4. The Nancy Pelosi Bi-partisan sportsmanship allowance
comes into play when the arrogant, elitist, industrialist gets his
comeuppance and screws up. There is a ploy that can level the
playing field for the victimized player that he can use to get even in the
end..
In this case, the worst player finds a rule that seems to
apply and tells the offending player. The offending player feels
good about the solution. Then....after the game at the clubhouse,
the worst player brings up the error at the 19th hole....the error in
counting...the error in interpretation...the error in trying to hide an
overt offence. Mr. Elite is caught red-handed and the best part
is.... everyone knows. The leader is blown out of the water!
Thank
you Nancy Pelozi for this great field leveler.
5 The Nancy
Pelosi "Swing and Miss" rule allows a golfer who swings at
the ball but actually misses not to count the missed stroke.
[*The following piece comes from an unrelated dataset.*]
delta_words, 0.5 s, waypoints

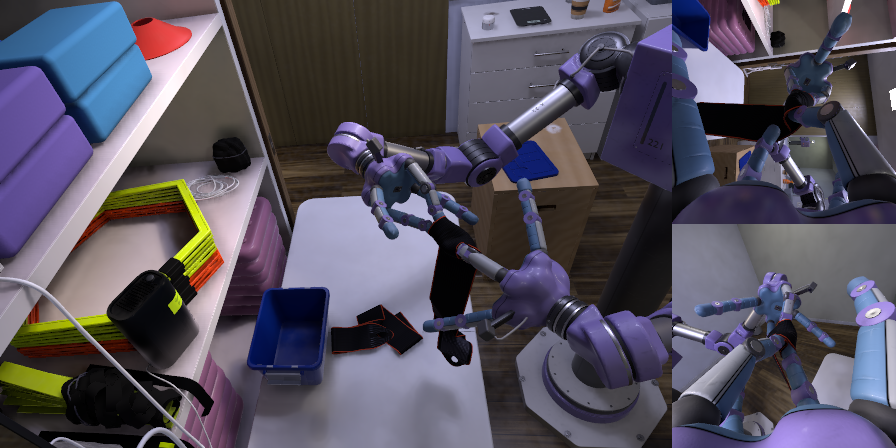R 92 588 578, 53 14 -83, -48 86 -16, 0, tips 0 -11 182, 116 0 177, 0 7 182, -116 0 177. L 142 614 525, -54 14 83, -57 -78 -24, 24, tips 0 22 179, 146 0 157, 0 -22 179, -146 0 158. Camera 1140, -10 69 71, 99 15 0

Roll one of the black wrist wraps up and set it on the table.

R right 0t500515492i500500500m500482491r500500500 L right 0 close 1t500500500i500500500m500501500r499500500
This
situation is normally quite embarrassing so there is even a provision in
the new regulation to allow the player to deduct a stroke if he felt
unusually victimized by the entire faux pax.
If it was the intention of
the player to hit a good shot but in his zeal, looked up and missed the
ball altogether, the intention is the measure of the purpose. If the
purpose is legitimate then the intention behind the purpose must be
respected as if it were the actual occurrence itself without the
misfortune of having looked up.
6 The Pelosi End Run Rule
Certainly, no one would blame a player for walking up to the hole and
checking it out before hitting. After all, going right to the source
would seem to be the apt thing to do.
In this rule, the player can go
straight to the green and negotiate with the hole to determine what the
best score should be for that hole then play the hole accordingly.
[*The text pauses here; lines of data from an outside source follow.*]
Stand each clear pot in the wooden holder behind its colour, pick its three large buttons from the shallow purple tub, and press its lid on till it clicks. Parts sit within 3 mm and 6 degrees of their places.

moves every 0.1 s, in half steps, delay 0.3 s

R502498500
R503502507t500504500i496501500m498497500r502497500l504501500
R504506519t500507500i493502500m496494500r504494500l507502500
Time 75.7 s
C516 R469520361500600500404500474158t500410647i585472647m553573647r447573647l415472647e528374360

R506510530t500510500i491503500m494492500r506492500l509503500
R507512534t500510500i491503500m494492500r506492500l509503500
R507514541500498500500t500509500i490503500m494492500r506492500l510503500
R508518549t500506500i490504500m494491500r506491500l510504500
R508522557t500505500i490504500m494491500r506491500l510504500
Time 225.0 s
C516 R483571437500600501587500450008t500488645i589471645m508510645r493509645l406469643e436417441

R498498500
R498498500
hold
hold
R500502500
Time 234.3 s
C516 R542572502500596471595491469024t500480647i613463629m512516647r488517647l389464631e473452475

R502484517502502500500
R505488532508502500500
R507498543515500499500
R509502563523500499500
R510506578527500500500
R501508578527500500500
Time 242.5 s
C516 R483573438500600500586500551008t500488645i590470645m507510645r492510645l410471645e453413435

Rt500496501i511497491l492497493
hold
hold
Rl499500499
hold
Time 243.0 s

If a score of 3 on a par 4 is warranted, then the player would simply
revert to that spot on the "fair"way that would yield such a
score.
7. The Repeat The Shot [The Al Franken Gambit]
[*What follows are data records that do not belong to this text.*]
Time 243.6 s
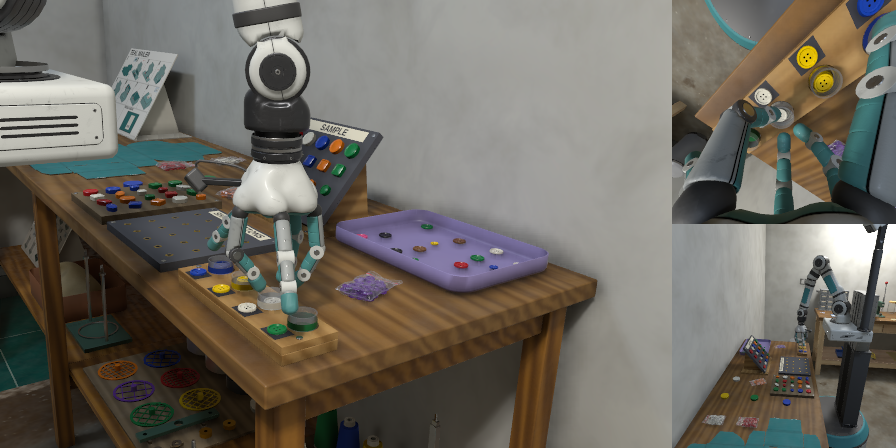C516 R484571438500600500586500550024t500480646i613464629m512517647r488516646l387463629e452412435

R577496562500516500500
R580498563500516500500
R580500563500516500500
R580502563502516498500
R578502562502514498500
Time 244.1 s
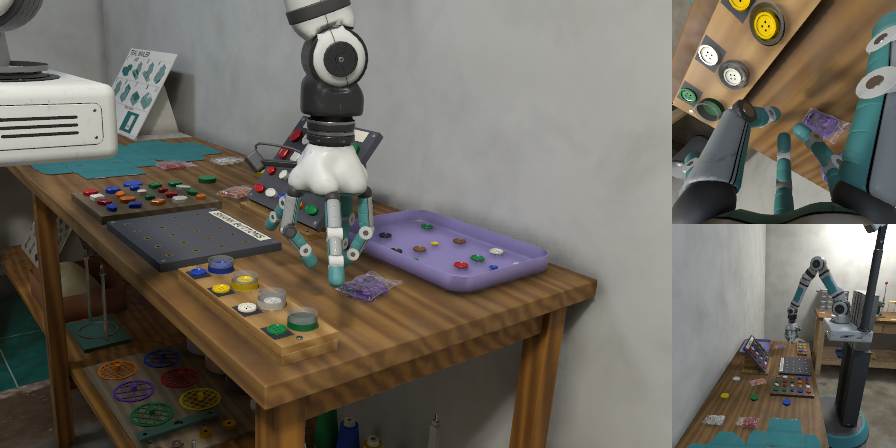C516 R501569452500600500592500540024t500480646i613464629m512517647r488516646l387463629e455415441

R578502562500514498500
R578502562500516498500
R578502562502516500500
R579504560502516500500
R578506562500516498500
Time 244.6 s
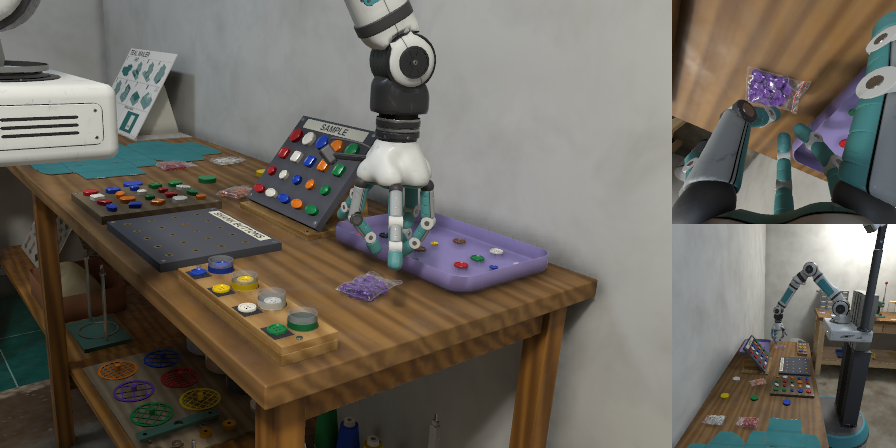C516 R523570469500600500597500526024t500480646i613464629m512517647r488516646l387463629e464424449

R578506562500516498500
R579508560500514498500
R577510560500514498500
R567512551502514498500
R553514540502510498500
One of the most ridiculous aspects to the 'old' game was hitting a bad
shot when clearly the player wasn't properly set up. Sometimes the
player rushes or simply doesn't pay attention. He hits the ball and
has a bad shot when clearly the shot was mis-hit.
In these cases, the
player shall pull another similar ball out of his bag and re-play the
shot. It certainly does no one any good to have missed shots counted
as real shots when the intention of the player was clearly to pay
attention to the shot as originally envisioned.
8. The Al
Franken Recount Rule
If the score doesn't seem to add up correctly, recount the score until
it does.
9. The Barney Frank Back Door Approach:
If you hit over the green and have to chip back with a downhill dribble,
use the Barney Frank Back Door rule to eliminate two strokes by entering
from the rear. That'll put a smile on your liberal face!!